CAMISA 12



(publicada ontem, no Lance!)

DISTÂNCIA

1 – A blitz santista começou no primeiro apito e revelou ter energia para longa duração. Baseou-se na ocupação do campo de ataque e na notável capacidade de movimentação dos três atacantes, constantemente trocando de posição para confundir a vigilância corintiana.

2 – O Corinthians se sentiu preso na Vila. Não conseguia sair, tampouco marcar. Um defeito de encaixe no meio de campo provocou aflitivos – para Tite – encontros entre Ricardo Oliveira e Felipe e Geuvânio e Fágner. A bola rondava a área de Cássio com o volume que oferece perigo mesmo sem ocasiões claras.

3 – Na primeira jogada precisa, gol. Os zagueiros corintianos provavelmente ficaram maravilhados com o passe de Lucas Lima, pelo alto, à procura de Gabriel. Enquanto admiravam a trajetória da bola, permitiram que o jovem atacante se erguesse para cabecear sem ser incomodado.

4 – O domínio do Santos era tal que dava a impressão de que o Corinthians tinha um jogador a menos, ou que estava proibido de ficar com a bola.

5 – Lucas Lima criou outro gol para o Santos, no terceiro minuto do segundo tempo. Para Ricardo Oliveira, que não costuma perdê-los e, de fato, não perdeu. Foi Cássio quem evitou que a vantagem santista dobrasse de tamanho.

6 – Como é o normal em jogos deste tipo, o Corinthians se adiantou e passou a conservar a bola. Era a única maneira de realmente disputar um clássico até então desequilibrado. Faltava ser competente na região do campo em que o Santos era absoluto.
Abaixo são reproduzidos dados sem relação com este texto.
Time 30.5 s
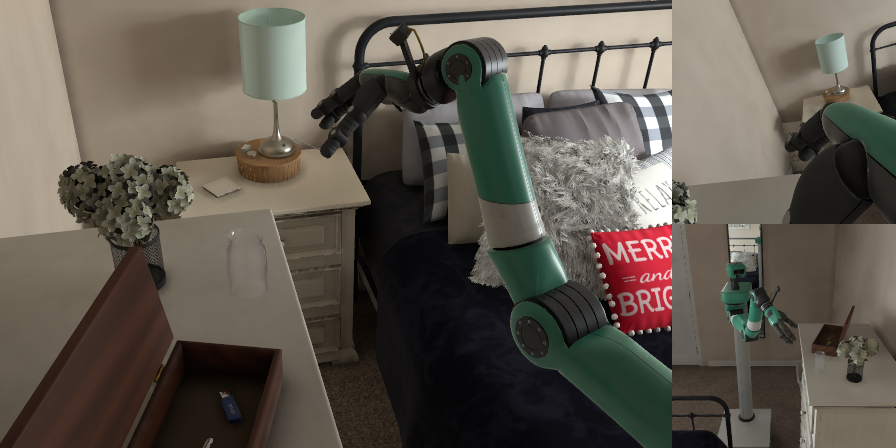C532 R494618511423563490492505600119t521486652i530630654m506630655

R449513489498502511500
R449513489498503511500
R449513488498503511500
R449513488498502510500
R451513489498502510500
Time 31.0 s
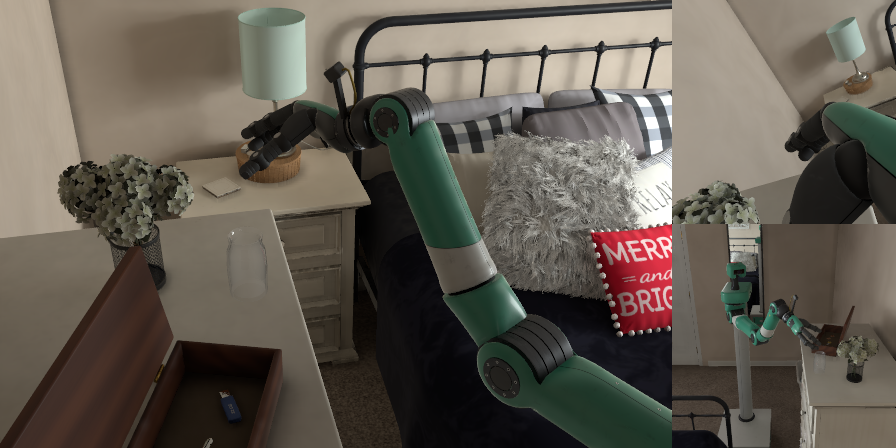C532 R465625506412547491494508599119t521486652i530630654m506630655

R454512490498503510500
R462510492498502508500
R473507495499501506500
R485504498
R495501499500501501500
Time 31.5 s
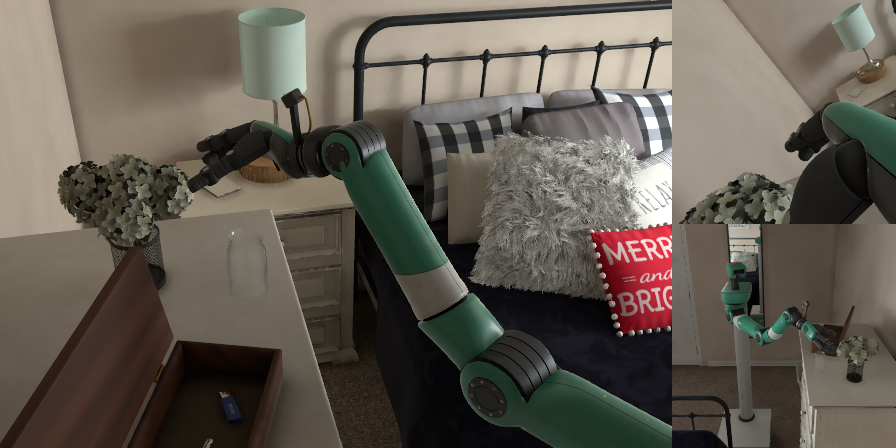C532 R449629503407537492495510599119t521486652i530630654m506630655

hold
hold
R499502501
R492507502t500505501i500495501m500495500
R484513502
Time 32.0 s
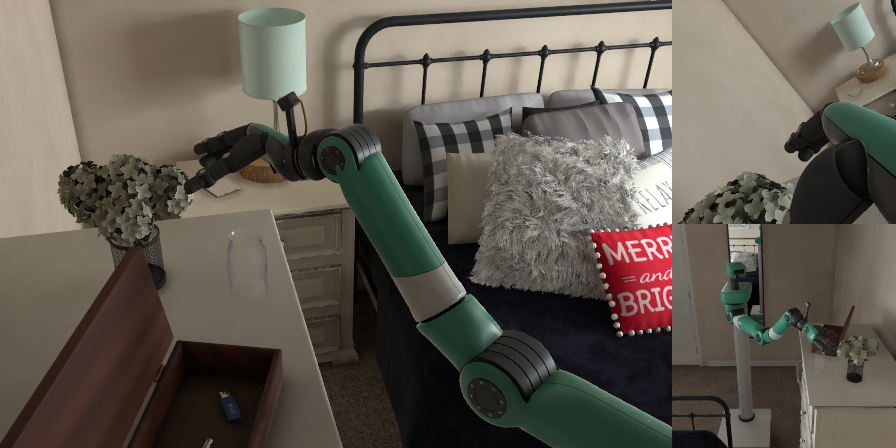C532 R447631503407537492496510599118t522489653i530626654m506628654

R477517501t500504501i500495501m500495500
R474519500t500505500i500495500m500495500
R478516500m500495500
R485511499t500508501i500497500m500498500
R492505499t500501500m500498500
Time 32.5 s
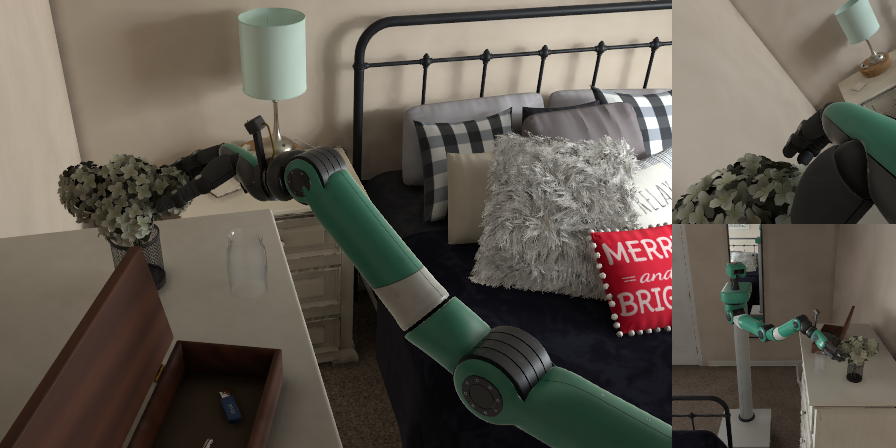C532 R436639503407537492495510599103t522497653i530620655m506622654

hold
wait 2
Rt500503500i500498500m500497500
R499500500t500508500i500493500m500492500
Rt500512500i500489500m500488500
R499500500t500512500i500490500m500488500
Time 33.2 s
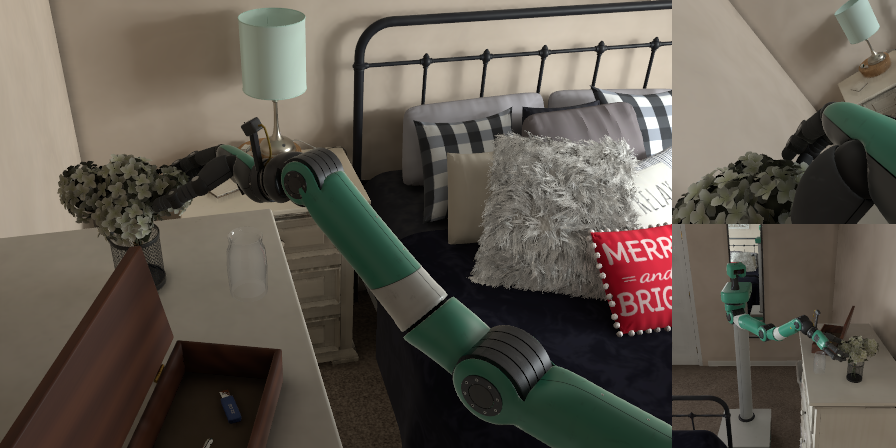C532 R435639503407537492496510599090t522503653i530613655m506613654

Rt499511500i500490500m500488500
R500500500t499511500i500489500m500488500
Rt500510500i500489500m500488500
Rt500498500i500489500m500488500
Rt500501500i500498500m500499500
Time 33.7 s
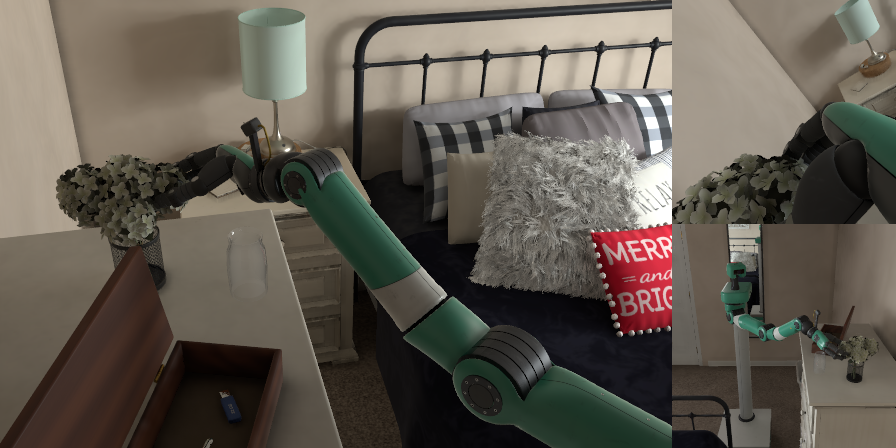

7 – Mas falhar atrás não era uma opção. A tabela entre Marquinhos Gabriel e Lucas Lima ficou óbvia a partir do momento em que Lucas foi esquecido pela marcação próxima à área. O Corinthians deu espaço e tempo a um jogador que faz muito com pouco: 2 x 0, placar merecido.

8 – O Corinthians se recusou a jogar por muito tempo. Quando tentou, não foi capaz. O Santos fez tudo certo para construir uma vantagem larga entre equipes de potencial semelhante.

APITANDO COM…

A crise do apito no futebol brasileiro chegou ao ponto em que os árbitros se voltaram contra a televisão. Cansados de ser expostos pela tecnologia de transmissão, que mostra o jogo com um nível de realismo inatingível para olhos humanos em campo, eles protestam contra as análises feitas a cada rodada. De fato, uma covardia flagrante, mas a TV não é o problema.

… O INIMIGO

O problema é quem teima em não colocar a tecnologia a serviço da arbitragem, para supervisionar o trabalho dos apitadores e assistentes, e corrigi-lo quando necessário. É a única maneira de garantir a lisura do resultado do campo e eliminar a indignação seletiva alimentada pelas teses conspiratórias. O futebol é, há muito tempo, um jogo diferente daquele que o árbitro vê.